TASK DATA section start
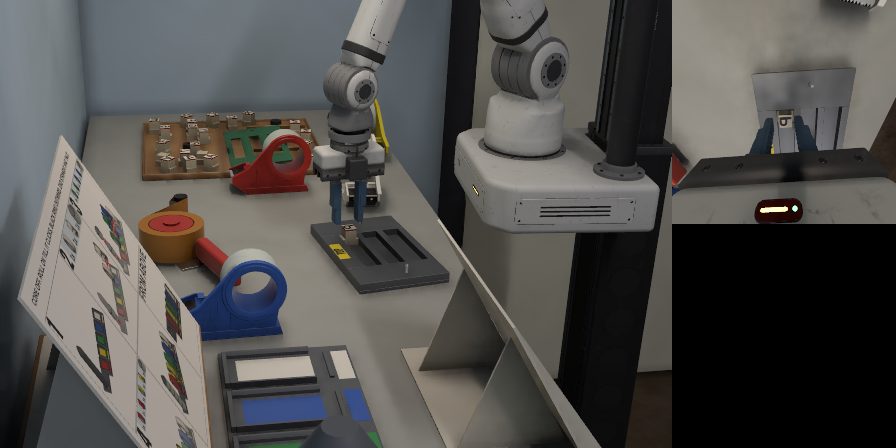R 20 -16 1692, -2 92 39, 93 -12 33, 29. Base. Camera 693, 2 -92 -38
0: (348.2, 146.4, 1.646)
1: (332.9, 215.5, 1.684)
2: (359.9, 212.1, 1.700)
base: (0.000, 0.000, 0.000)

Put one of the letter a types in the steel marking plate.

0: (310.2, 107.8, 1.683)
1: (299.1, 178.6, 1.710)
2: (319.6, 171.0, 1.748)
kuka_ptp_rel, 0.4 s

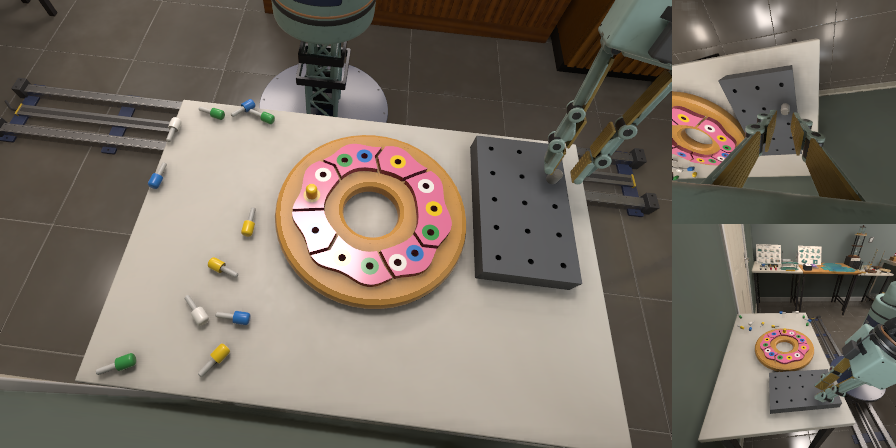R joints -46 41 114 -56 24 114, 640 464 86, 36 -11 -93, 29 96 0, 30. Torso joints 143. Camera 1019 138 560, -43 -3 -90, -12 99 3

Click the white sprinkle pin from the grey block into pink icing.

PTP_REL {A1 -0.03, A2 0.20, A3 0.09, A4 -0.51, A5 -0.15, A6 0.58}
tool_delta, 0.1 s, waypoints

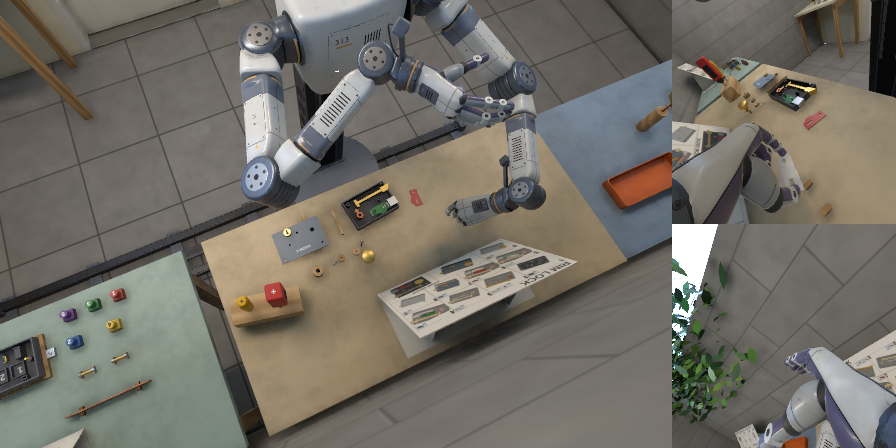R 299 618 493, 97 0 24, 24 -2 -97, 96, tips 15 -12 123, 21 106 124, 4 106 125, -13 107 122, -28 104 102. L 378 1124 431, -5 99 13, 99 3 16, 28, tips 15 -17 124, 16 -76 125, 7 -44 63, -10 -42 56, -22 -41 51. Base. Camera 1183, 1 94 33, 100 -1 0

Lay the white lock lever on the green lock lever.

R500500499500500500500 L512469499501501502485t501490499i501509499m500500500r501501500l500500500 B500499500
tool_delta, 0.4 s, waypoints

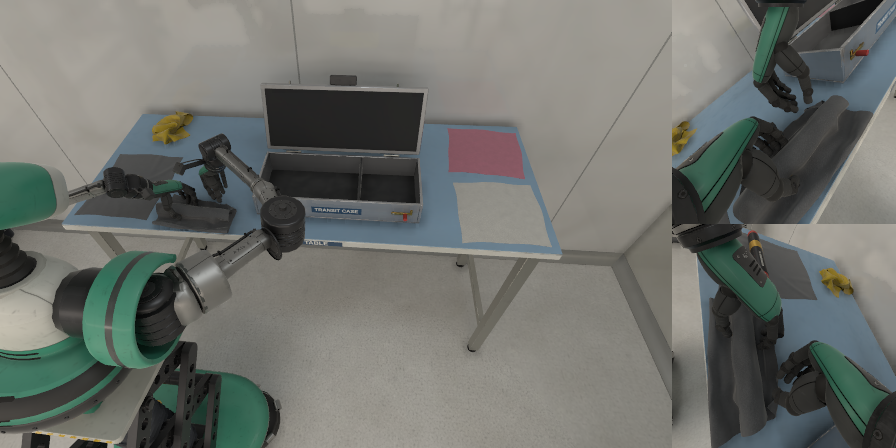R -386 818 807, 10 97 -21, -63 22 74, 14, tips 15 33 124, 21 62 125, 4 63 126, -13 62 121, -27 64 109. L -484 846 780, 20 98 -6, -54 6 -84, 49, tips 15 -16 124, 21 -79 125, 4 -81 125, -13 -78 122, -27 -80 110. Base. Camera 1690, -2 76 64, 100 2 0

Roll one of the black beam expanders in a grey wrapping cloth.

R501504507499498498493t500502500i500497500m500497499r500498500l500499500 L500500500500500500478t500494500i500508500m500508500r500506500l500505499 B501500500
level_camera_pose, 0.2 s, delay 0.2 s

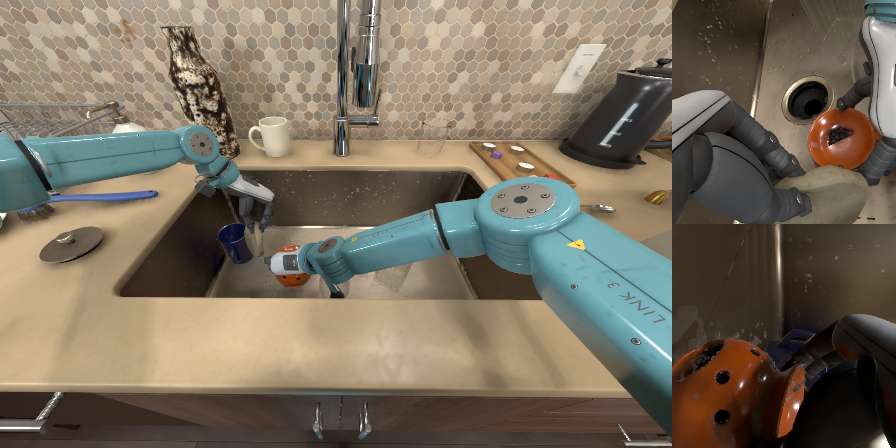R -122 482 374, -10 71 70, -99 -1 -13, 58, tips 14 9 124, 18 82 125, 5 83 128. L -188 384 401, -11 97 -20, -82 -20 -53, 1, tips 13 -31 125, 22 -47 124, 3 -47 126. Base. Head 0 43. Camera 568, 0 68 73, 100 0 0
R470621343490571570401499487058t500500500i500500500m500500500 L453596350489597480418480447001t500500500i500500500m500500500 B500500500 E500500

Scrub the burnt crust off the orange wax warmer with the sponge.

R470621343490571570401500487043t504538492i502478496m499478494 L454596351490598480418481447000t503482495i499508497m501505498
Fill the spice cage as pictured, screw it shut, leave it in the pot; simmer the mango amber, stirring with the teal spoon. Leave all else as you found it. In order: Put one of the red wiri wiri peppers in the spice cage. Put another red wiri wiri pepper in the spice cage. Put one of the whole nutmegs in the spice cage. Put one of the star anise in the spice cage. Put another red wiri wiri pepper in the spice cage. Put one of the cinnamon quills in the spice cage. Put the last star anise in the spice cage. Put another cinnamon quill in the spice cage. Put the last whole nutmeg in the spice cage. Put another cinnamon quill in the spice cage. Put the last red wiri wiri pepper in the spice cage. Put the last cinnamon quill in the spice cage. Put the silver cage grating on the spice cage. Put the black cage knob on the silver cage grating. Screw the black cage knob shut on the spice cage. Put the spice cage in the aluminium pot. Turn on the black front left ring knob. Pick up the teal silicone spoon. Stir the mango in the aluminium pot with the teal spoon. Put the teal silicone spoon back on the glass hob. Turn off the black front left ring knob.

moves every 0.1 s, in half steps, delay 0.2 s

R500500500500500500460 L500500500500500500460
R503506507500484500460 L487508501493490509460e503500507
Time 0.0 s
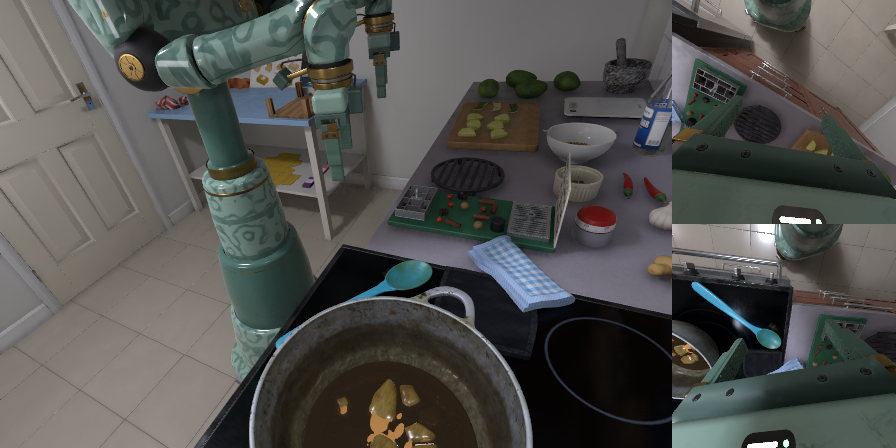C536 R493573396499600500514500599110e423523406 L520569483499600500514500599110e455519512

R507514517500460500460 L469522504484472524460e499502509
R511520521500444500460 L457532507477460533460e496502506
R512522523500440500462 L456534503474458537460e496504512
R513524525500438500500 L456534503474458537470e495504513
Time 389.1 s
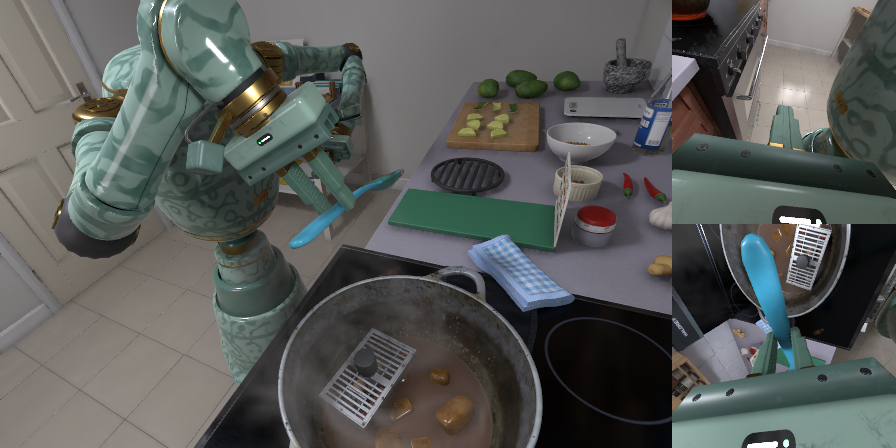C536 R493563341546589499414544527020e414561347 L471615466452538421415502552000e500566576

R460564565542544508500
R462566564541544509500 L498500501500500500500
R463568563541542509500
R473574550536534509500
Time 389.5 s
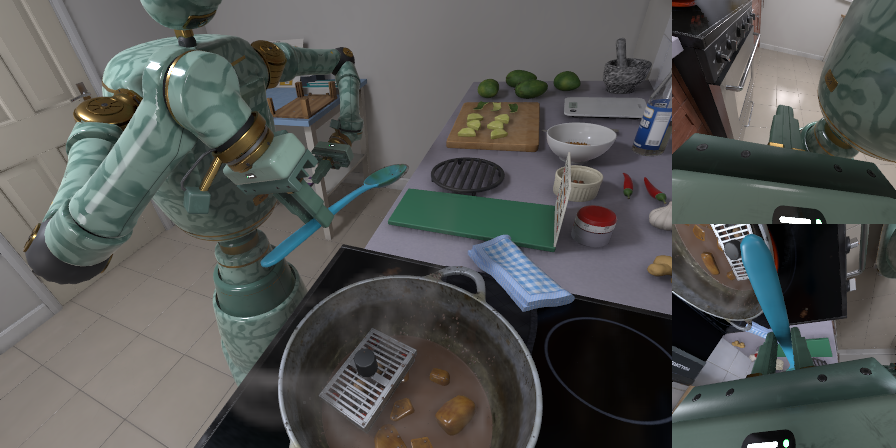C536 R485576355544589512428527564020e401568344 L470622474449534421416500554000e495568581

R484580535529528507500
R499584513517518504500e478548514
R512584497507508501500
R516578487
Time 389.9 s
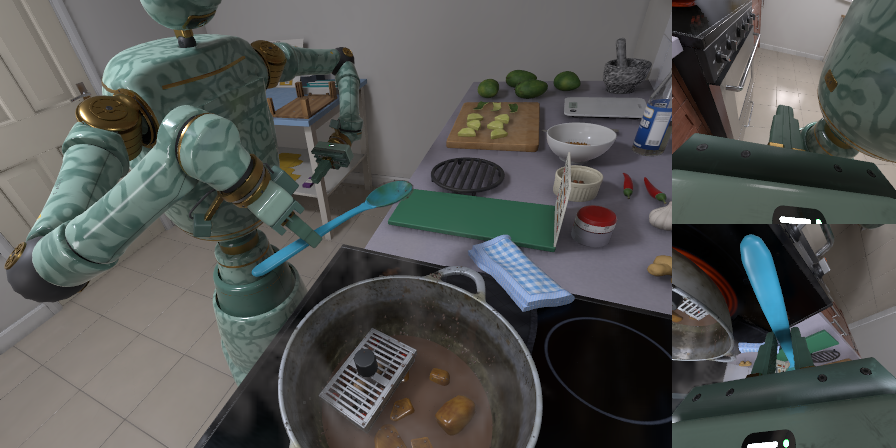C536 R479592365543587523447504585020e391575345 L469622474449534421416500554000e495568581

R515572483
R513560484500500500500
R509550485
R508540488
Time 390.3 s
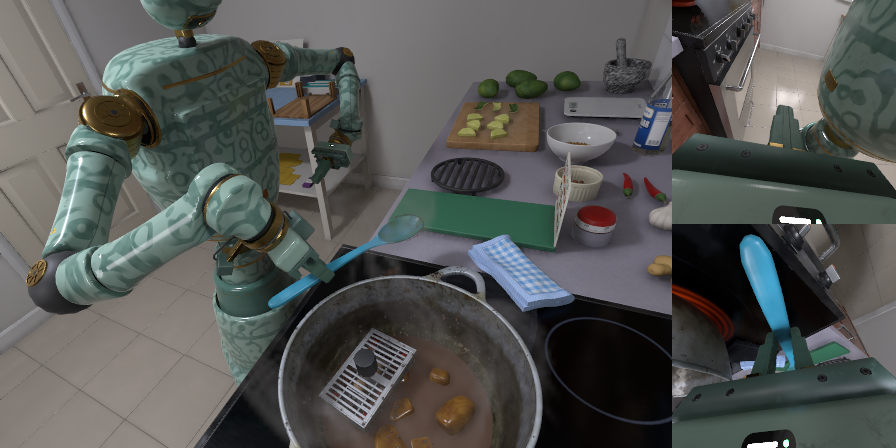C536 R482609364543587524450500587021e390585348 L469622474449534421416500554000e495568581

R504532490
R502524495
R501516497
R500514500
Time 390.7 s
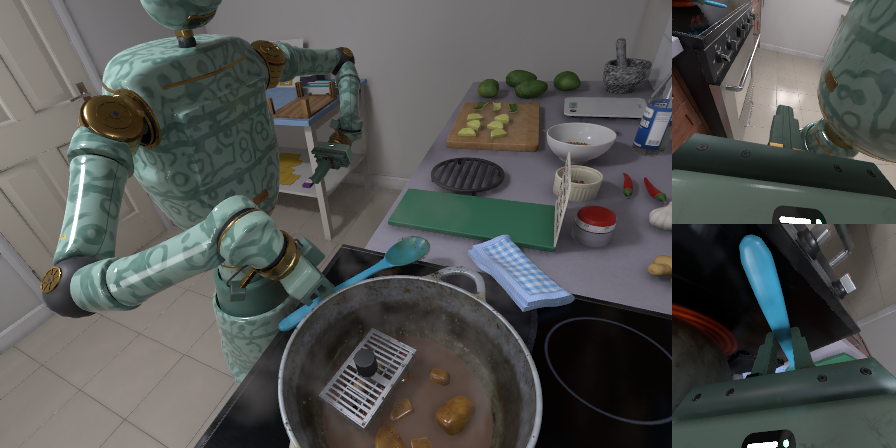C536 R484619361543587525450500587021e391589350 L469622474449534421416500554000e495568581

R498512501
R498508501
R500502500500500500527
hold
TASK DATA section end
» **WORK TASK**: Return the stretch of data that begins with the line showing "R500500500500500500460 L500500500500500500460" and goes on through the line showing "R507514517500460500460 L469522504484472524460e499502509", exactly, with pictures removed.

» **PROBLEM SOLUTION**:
R500500500500500500460 L500500500500500500460
R503506507500484500460 L487508501493490509460e503500507
Time 0.0 s
C536 R493573396499600500514500599110e423523406 L520569483499600500514500599110e455519512

R507514517500460500460 L469522504484472524460e499502509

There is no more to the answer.